Our holding is buttressed by the fact that MCL 462.26; MSA 22.45 limits circuit court involvement *470to appellate review. Under subsection (a), the circuit court may only act if there is an order or decision by the commission and may set aside an order or decision only if it is unlawful or unreasonable.4 Further, subsection (c) requires the circuit court to transmit to the commission any evidence that is different than or additional to the evidence introduced at the agency level and requires the commission to consider the same and report any changes in its original order. Thus, MCL 462.26; MSA 22.45 clearly expresses a legislative intent that all relevant evidence be presented to the commission, that the commission have the opportunity to draw its own conclusions, and that the circuit court may not sit as the original trier of fact.
Our opinion is not changed by the fact that the circuit court has general equitable powers to provide injunctive relief from decisions of the commission. Consumers Power Co v PSC, 415 Mich 134; 327 NW2d 875 (1982); Michigan Consolidated Gas Co v PSC, 389 Mich 624; 209 NW2d 210 (1973), or by the fact that the excess charges which must now be refunded were collected as a result of an exercise of the circuit court’s equitable powers. While a guarantee of a refund with interest protects the customers of a utility and facilitates the grant of an injunction which authorizes an increase beyond the level permitted by the commission, there is no reason why the interest element of the guarantee needs or ought to be determined by the circuit court as part of its equitable powers. The circuit court’s equitable powers arise from situations where there is probable cause to believe that a party is threatened with irreparable injury. *471Consumers Power, supra, p 153. The method of establishing an interest rate simply does not present a situation of a comparable nature. Moreover, this complex subject is one in which the commission has superior expertise.
On remand, the commission will have the opportunity to consider the evidence presented to the circuit court or, if it chooses, to take new evidence.
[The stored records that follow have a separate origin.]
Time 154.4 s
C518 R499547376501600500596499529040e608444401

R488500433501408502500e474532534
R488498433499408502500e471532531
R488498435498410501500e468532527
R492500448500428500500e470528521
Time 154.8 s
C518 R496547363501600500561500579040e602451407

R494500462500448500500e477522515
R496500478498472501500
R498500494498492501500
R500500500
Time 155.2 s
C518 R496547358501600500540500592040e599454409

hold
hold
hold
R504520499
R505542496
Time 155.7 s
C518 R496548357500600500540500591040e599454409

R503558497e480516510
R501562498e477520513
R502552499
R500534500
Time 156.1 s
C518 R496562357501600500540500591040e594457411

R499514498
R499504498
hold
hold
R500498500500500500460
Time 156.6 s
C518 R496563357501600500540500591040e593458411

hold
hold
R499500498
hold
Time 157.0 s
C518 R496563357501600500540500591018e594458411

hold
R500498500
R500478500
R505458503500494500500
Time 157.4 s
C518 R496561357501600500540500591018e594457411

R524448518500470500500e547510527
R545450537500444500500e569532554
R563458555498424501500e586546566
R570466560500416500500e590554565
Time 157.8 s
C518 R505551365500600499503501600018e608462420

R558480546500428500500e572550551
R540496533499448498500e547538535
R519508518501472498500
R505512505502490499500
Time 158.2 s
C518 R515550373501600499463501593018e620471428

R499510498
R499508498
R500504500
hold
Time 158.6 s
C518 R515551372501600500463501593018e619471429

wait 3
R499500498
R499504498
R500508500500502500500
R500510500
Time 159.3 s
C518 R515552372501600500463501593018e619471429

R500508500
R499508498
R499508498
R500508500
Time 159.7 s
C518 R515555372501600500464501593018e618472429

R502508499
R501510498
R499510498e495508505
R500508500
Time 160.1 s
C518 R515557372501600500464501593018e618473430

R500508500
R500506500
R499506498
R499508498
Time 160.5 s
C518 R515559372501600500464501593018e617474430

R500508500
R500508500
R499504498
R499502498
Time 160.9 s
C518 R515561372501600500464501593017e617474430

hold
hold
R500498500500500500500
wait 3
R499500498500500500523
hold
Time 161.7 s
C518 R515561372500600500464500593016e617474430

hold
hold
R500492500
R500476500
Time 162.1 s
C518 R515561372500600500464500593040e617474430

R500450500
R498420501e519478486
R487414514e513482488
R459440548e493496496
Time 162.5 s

When it has reached its own determination of the appropriate interest rate, the circuit court’s review will be limited to whether the commission’s decision is lawful or reasonable and whether it is supported by competent, material, and substantial evidence.
In light of our disposition, we decline to address whether the circuit court correctly applied the rate of interest set forth in MCL 600.6013; MSA 27A.6013 to the instant situation.
Reversed and remanded for further proceedings consistent with this opinion. We retain no jurisdiction.